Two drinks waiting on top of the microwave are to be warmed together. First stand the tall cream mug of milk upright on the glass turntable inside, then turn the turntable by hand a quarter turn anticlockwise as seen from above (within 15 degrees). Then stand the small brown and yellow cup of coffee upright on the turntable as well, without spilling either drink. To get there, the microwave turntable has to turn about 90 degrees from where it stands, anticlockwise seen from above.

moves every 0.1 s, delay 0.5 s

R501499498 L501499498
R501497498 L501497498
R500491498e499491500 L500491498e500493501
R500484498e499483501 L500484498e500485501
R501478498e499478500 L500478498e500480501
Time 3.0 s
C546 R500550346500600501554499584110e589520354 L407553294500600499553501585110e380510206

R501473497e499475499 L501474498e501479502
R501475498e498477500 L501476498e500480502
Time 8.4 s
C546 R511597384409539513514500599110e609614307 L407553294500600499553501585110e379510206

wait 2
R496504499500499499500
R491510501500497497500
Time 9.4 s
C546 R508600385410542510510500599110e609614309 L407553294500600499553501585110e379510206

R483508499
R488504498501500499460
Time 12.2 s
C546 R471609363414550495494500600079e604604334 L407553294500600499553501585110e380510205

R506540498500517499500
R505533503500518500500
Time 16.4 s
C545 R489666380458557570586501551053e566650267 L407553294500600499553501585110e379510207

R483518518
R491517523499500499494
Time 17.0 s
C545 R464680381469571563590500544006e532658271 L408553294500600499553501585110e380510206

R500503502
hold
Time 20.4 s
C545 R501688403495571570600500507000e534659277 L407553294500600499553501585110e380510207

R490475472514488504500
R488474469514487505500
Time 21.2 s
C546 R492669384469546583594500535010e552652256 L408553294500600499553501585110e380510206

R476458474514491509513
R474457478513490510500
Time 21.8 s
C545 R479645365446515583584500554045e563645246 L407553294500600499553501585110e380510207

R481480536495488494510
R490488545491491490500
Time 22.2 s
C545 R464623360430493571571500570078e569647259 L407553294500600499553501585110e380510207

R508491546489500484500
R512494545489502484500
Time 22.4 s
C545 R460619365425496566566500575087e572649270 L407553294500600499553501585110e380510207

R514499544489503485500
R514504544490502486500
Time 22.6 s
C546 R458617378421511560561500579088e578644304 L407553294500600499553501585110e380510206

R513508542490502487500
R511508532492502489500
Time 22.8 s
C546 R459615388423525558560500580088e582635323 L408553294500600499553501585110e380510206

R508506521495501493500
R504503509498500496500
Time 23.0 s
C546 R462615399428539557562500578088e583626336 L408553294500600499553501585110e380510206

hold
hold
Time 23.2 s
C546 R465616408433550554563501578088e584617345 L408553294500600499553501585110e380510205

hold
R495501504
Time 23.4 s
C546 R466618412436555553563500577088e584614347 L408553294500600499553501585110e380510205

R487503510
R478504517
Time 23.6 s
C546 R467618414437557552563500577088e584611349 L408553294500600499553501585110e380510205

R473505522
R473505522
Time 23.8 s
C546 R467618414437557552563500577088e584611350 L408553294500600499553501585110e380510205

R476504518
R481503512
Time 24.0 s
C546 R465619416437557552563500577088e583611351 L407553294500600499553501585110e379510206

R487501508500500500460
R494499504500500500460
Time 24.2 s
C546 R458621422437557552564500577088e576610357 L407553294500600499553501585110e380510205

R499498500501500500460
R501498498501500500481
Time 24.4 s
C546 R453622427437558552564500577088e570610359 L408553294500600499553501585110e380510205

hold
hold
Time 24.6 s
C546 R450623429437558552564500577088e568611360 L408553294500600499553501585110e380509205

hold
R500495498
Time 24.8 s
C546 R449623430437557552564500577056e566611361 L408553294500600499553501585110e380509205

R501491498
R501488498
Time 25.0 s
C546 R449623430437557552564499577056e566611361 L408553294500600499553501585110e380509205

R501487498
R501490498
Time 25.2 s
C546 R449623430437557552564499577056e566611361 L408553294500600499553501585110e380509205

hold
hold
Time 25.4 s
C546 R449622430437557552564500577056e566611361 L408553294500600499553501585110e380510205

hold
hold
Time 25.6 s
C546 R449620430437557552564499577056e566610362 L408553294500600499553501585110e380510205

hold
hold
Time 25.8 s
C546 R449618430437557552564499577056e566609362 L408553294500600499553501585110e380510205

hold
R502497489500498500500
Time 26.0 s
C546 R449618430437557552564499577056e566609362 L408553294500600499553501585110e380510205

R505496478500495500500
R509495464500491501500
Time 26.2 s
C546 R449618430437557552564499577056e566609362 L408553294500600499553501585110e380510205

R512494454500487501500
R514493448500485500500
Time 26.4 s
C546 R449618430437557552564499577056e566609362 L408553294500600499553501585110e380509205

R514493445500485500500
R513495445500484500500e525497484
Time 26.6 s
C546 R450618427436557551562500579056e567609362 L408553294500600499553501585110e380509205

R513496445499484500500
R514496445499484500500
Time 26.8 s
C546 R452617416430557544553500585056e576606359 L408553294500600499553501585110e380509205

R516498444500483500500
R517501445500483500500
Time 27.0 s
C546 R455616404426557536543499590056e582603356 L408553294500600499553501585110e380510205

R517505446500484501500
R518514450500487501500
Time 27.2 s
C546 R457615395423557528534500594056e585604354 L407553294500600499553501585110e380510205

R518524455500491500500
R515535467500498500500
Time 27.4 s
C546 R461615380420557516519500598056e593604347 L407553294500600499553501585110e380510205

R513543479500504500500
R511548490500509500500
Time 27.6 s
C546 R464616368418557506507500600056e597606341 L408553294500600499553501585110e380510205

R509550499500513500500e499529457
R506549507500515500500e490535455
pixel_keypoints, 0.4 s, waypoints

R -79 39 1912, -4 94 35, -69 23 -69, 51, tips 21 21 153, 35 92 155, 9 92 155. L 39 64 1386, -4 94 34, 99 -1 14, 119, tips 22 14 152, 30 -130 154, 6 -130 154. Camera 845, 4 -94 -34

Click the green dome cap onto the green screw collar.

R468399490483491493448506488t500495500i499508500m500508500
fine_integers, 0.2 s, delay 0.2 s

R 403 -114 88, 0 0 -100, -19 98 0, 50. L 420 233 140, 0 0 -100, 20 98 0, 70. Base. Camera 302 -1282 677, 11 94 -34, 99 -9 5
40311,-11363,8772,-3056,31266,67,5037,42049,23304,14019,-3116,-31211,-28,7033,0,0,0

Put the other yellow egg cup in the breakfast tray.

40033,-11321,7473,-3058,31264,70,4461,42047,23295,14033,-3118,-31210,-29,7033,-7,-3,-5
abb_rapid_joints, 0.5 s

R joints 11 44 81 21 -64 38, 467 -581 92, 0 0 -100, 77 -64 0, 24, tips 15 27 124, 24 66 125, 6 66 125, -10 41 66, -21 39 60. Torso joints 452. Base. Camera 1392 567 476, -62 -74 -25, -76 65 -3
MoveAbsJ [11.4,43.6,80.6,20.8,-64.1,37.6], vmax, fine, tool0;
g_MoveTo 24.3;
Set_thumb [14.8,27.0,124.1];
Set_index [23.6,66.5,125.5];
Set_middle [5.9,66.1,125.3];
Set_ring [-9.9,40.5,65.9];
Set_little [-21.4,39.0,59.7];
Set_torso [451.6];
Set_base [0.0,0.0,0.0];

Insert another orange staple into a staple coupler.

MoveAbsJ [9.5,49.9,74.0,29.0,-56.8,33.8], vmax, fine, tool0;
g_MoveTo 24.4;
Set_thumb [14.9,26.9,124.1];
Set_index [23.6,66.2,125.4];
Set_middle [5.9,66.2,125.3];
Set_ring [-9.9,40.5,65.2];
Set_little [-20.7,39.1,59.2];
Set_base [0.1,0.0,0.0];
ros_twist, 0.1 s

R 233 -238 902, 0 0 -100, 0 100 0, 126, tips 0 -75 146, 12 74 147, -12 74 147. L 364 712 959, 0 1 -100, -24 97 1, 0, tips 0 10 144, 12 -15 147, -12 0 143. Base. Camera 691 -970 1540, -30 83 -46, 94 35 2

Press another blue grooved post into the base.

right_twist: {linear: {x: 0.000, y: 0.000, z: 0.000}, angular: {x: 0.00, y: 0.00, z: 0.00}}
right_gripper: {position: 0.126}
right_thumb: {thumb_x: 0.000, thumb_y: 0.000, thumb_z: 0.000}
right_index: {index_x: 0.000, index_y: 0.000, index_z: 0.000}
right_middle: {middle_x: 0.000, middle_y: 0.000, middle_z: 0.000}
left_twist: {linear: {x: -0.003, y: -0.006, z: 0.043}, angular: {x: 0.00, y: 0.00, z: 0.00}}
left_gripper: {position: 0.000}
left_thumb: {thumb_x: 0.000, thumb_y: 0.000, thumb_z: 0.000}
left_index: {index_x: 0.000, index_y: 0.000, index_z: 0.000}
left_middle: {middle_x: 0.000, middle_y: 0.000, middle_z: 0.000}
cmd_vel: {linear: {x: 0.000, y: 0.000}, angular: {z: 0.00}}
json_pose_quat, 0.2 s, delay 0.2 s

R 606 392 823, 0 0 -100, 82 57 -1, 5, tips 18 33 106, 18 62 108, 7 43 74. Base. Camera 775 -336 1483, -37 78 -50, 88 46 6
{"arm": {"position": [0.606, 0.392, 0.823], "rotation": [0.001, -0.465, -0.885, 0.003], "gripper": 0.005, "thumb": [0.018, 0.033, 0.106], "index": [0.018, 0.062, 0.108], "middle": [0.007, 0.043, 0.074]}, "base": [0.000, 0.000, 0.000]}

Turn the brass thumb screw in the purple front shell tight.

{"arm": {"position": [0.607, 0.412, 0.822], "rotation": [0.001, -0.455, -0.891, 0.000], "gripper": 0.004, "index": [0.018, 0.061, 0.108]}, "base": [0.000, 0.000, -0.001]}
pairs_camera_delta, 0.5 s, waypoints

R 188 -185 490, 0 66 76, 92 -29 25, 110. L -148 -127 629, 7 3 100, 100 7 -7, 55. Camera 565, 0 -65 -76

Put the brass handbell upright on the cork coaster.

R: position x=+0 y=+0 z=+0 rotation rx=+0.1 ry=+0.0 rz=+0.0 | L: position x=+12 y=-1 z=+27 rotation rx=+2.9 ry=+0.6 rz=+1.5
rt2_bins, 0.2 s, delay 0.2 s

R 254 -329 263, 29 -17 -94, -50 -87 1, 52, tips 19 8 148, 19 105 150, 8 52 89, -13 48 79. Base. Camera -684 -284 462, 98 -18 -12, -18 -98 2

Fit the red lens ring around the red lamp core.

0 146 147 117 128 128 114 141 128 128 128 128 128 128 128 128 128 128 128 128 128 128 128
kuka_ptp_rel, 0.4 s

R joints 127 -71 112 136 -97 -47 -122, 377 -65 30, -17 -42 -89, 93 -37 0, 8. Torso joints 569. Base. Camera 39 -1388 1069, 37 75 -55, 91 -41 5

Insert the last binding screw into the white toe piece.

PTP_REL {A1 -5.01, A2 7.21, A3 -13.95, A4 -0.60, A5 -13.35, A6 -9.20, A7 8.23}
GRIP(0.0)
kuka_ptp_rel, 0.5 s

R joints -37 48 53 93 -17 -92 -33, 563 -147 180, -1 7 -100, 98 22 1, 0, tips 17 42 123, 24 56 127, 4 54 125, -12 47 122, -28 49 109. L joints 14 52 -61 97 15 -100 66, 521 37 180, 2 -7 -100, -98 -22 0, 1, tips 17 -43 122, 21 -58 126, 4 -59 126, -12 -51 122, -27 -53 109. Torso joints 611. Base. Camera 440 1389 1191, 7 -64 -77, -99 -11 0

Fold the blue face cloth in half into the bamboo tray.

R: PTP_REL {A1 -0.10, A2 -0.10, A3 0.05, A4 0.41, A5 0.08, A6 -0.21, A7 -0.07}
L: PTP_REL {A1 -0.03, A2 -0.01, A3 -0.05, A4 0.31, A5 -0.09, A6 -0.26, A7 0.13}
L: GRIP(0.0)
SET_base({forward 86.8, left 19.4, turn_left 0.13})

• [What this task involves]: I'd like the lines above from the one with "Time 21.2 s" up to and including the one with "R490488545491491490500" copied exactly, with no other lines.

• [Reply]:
Time 21.2 s
C546 R492669384469546583594500535010e552652256 L408553294500600499553501585110e380510206

R476458474514491509513
R474457478513490510500
Time 21.8 s
C545 R479645365446515583584500554045e563645246 L407553294500600499553501585110e380510207

R481480536495488494510
R490488545491491490500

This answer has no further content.